Our beliefs about this world, and how Newton is presented to us, are founded on a philosophy called rationalism, which denies the existence of "higher" dimensions of Consciousness and Being. Rationalism is ultimately characterized by studying the surface level world by breaking the parts down into their basic essence. Thus the function of rationalism is to ration or divide up reality.
Unfortunately, many claim rationalism as being an "objective" way of thinking and perceive it as the only means to Truth. The term "objective" is in itself interesting, since it ultimately breaks down into object-afying reality. It is more about things, or objects, then processes.
The difference between rationalism and wholistic thinking is metaphorically the difference between an ant's view of the world and that of a bird. The ant sees only parts and pieces of the world, where as the bird is able to get a more panaramic view, or one of the greater whole in terms of how things relate to each other and blend together as one tapestry.
Rationalism denies the metaphorical and mystical journey to the "mountaintop" where the holistic view is obtained. Thus, the rationalist sees parts more so than seamless wholes. Yet the journey has been taken by many throughout the ages, ranging from Moses to Martin Luther King, both of whom went to the mountaintop to gleam the truth of the "bigger picture".
Indeed, seeing the similarities of King and Moses is but another variant of seeing the wholistic pattern unfolding from within the two different men. There are others, including some Apollo astronauts, that have seen this wholistic pattern to life. Darwin was also reported as talking about an "overseeing eye" to the process of evolution.
In truth, our rationalism is itself holistic in that we see everything through that same lens and use it in all aspects of our lives. What is partialed out and divided is whole.
Rationalism gives credence to an objective view of the universe, which is often stated to mean that the scientist is able to gaze upon the universe in a detached way. Thus he or she is more able to "objectively" get to the grain of truth that is held within the matter that is being studied.
Yet, when it comes down to it, rationalism is simply a way of looking at the world and in and of itself is not an objective way of looking at anything. Rationalism and objectivity are simply ways of seeing the world and those ways are simply ways and not the way . Indeed to call it "the way" is to be as arrogant as any theological guru saying his or her spiritual text and his or her interpretation of that text defines the only way one gets to Heaven.

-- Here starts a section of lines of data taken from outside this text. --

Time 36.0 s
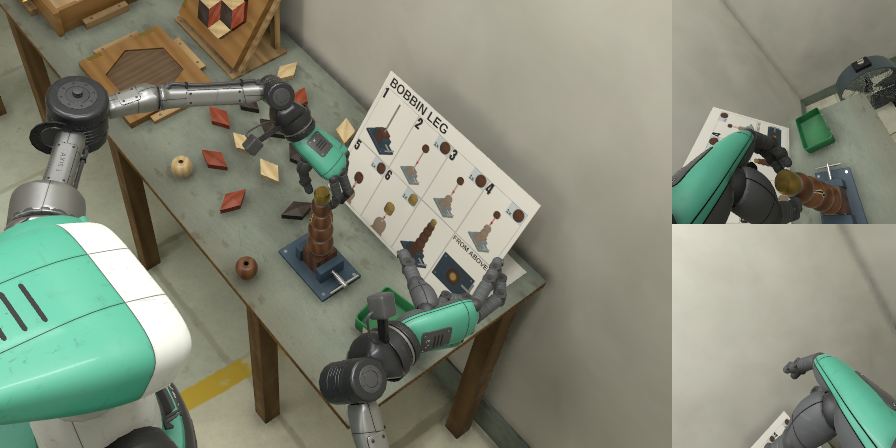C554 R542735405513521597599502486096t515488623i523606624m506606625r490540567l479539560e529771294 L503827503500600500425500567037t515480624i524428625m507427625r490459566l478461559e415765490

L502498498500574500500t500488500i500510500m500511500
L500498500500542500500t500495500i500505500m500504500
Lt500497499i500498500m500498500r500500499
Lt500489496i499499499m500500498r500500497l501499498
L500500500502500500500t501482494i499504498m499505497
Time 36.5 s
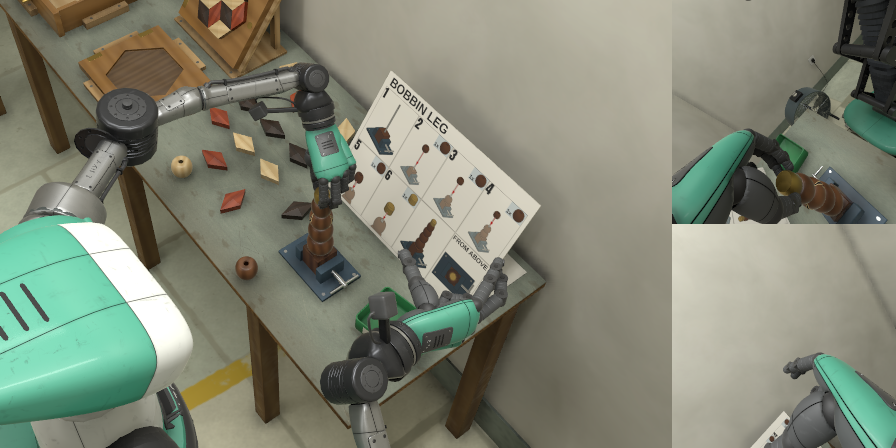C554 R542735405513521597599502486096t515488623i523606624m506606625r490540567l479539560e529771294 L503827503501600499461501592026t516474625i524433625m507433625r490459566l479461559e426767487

Thus, this divisional mentality of scientific rationalism has also dominated religious institutions that claim a self-righteous arrogance to the truth of their particular way of seeing things. Science and religion mirror one another. For example, some Christians might say that if you don't put your money into a particular brand of Christianity, you are going to be doomed to Hell. This is no different than those that arrogantly hold onto a scientific theory of looking at life and arguing to the point of coming to blows over the correctness of that way. The problem is our attachment to points of view. It is through the self-righteous attachment to our way that we are able to legitimaze the destruction of other cultures because they see things differently (or, more appropriately, have something we want to steal).

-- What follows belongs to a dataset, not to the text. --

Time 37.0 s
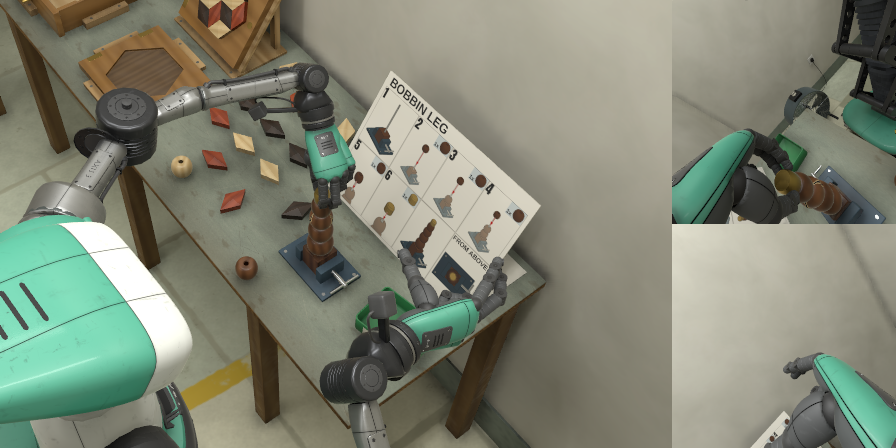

The function of such dualism is to keep us warring and to keep us warring makes us easier to control. For example, the upper 1% purposely kindle conflict between groups in order to maintain control. If we Americans began seeing ourselves in the faces of the taken over Muslims in the Middle East, perhaps we could then identify and confront the "man behind the curtain" that is pulling our puppet strings?
What if Christ were right when He states that we need to "love our neighbor as our self?" This means the Mulims alongside the Christians. What if we began to realize that our neighbor, or our oppositions, were reflections of ourselves?
This state would be predicted by a theory of Isaac Newton who, according to a PBS documentary, claimed that the function of a prism is to separate all the colors inherent in white light. Thus, in the one is many and the many are in the one. This view has been supported by modern scientists such as physicist David Bohm and neurologist Karl Pribram. Both of these scientists independently and without knowledge of each other came to state that the universe and brain operate in a way that is reflective of the process of holographic photography.
In holographic photography, an image is projected on a plate. If that plate is fractured, then interestingly, each piece of the plate contains the entire picture. It may not be as clear. Yet, each part contains the whole.
Thus, as Newton realized, white light contains all colors. This is easy enough to observe in Nature. Every time one sees a rainbow, one is gazing upon the variety of colors contained in the rays of the sun. In the one is many and in the many one.
What this means on a psychological and epistemological way of looking at the world is that the self-righteous arrogance of science and religion are in fact one. They are but different colors inherent in the one light. Our lives, are reflections of the One. Or, as the Christian Meister Eckhart states, "all things are within me."
Isaac Newton is not one that many associate with this kind of mystical idealism. Yet, according to a PBS documentary on Newton, this is not as true as we are led to believe. Indeed, it has been reported that Newton wrote more on alchemy and theology than he did on science and math combined.